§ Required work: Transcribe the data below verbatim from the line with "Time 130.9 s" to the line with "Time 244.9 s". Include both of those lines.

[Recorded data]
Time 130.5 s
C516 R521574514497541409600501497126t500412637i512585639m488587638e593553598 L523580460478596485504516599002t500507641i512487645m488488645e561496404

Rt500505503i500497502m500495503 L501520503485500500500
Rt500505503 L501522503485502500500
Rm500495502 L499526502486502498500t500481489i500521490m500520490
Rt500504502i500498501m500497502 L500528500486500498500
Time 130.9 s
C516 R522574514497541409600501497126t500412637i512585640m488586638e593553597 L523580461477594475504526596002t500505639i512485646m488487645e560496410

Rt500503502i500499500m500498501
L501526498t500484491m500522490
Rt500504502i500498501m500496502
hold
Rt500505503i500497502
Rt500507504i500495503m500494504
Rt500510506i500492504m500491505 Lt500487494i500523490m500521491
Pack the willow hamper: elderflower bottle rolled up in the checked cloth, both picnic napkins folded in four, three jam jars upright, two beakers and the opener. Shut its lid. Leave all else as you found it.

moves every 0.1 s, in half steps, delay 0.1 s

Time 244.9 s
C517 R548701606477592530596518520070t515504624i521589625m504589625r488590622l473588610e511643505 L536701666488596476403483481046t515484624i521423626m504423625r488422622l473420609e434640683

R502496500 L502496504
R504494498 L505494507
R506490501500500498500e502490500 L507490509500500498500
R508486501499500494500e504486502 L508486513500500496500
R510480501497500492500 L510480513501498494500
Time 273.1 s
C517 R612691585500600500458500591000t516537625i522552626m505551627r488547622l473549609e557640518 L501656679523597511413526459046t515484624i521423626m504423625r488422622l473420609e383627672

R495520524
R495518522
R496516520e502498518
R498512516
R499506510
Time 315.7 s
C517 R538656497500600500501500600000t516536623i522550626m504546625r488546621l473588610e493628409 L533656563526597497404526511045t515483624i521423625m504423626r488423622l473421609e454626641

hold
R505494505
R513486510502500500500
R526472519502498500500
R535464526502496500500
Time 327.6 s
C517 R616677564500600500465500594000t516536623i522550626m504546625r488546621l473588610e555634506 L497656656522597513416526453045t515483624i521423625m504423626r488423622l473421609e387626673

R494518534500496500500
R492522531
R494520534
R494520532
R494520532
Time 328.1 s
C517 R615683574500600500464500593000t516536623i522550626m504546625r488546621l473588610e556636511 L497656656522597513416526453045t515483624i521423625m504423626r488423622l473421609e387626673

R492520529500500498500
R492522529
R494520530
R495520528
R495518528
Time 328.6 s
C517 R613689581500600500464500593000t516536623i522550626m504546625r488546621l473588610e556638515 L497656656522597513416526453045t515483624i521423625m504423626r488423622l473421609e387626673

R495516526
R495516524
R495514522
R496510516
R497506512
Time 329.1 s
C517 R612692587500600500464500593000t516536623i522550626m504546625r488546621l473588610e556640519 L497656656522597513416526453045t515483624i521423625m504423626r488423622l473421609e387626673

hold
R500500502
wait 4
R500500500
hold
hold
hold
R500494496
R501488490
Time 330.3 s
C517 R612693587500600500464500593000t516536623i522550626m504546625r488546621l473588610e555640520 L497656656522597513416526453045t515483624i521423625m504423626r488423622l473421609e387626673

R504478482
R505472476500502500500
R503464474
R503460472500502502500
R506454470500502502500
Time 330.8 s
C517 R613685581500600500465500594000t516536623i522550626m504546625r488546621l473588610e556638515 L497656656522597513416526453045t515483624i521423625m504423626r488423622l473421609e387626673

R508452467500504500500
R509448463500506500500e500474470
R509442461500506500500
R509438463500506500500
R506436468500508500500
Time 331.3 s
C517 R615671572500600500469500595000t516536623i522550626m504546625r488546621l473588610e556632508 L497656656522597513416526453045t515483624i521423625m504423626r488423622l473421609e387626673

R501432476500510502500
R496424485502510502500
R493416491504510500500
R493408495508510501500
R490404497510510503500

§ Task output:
Time 130.9 s
C516 R522574514497541409600501497126t500412637i512585640m488586638e593553597 L523580461477594475504526596002t500505639i512485646m488487645e560496410

Rt500503502i500499500m500498501
L501526498t500484491m500522490
Rt500504502i500498501m500496502
hold
Rt500505503i500497502
Rt500507504i500495503m500494504
Rt500510506i500492504m500491505 Lt500487494i500523490m500521491
Pack the willow hamper: elderflower bottle rolled up in the checked cloth, both picnic napkins folded in four, three jam jars upright, two beakers and the opener. Shut its lid. Leave all else as you found it.

moves every 0.1 s, in half steps, delay 0.1 s

Time 244.9 s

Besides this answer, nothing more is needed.